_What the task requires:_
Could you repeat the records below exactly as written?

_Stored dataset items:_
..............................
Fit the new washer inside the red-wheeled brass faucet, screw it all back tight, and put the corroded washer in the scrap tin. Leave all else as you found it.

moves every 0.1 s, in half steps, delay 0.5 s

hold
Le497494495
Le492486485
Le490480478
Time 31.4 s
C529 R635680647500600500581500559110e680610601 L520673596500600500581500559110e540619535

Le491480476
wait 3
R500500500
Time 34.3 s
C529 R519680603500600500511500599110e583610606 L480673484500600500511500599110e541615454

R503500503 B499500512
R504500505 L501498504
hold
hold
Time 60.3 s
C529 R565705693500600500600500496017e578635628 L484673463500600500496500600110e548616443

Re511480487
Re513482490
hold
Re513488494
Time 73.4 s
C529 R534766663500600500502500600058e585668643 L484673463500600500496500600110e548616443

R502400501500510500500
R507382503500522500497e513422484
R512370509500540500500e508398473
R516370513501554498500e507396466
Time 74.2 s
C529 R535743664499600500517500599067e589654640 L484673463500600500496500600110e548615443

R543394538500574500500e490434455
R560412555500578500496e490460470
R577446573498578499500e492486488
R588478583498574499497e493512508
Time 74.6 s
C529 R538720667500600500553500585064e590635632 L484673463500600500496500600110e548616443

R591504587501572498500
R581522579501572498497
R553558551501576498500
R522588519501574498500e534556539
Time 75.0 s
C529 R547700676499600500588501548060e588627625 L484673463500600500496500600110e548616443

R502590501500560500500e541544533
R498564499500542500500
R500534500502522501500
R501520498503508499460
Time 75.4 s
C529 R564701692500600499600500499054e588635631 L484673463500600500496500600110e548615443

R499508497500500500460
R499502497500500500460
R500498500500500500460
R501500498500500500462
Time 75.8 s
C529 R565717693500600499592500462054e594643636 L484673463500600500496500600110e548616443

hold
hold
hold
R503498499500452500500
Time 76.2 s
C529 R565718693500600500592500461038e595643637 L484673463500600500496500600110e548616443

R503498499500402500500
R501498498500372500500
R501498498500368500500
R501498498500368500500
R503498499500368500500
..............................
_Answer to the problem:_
Fit the new washer inside the red-wheeled brass faucet, screw it all back tight, and put the corroded washer in the scrap tin. Leave all else as you found it.

moves every 0.1 s, in half steps, delay 0.5 s

hold
Le497494495
Le492486485
Le490480478
Time 31.4 s
C529 R635680647500600500581500559110e680610601 L520673596500600500581500559110e540619535

Le491480476
wait 3
R500500500
Time 34.3 s
C529 R519680603500600500511500599110e583610606 L480673484500600500511500599110e541615454

R503500503 B499500512
R504500505 L501498504
hold
hold
Time 60.3 s
C529 R565705693500600500600500496017e578635628 L484673463500600500496500600110e548616443

Re511480487
Re513482490
hold
Re513488494
Time 73.4 s
C529 R534766663500600500502500600058e585668643 L484673463500600500496500600110e548616443

R502400501500510500500
R507382503500522500497e513422484
R512370509500540500500e508398473
R516370513501554498500e507396466
Time 74.2 s
C529 R535743664499600500517500599067e589654640 L484673463500600500496500600110e548615443

R543394538500574500500e490434455
R560412555500578500496e490460470
R577446573498578499500e492486488
R588478583498574499497e493512508
Time 74.6 s
C529 R538720667500600500553500585064e590635632 L484673463500600500496500600110e548616443

R591504587501572498500
R581522579501572498497
R553558551501576498500
R522588519501574498500e534556539
Time 75.0 s
C529 R547700676499600500588501548060e588627625 L484673463500600500496500600110e548616443

R502590501500560500500e541544533
R498564499500542500500
R500534500502522501500
R501520498503508499460
Time 75.4 s
C529 R564701692500600499600500499054e588635631 L484673463500600500496500600110e548615443

R499508497500500500460
R499502497500500500460
R500498500500500500460
R501500498500500500462
Time 75.8 s
C529 R565717693500600499592500462054e594643636 L484673463500600500496500600110e548616443

hold
hold
hold
R503498499500452500500
Time 76.2 s
C529 R565718693500600500592500461038e595643637 L484673463500600500496500600110e548616443

R503498499500402500500
R501498498500372500500
R501498498500368500500
R501498498500368500500
R503498499500368500500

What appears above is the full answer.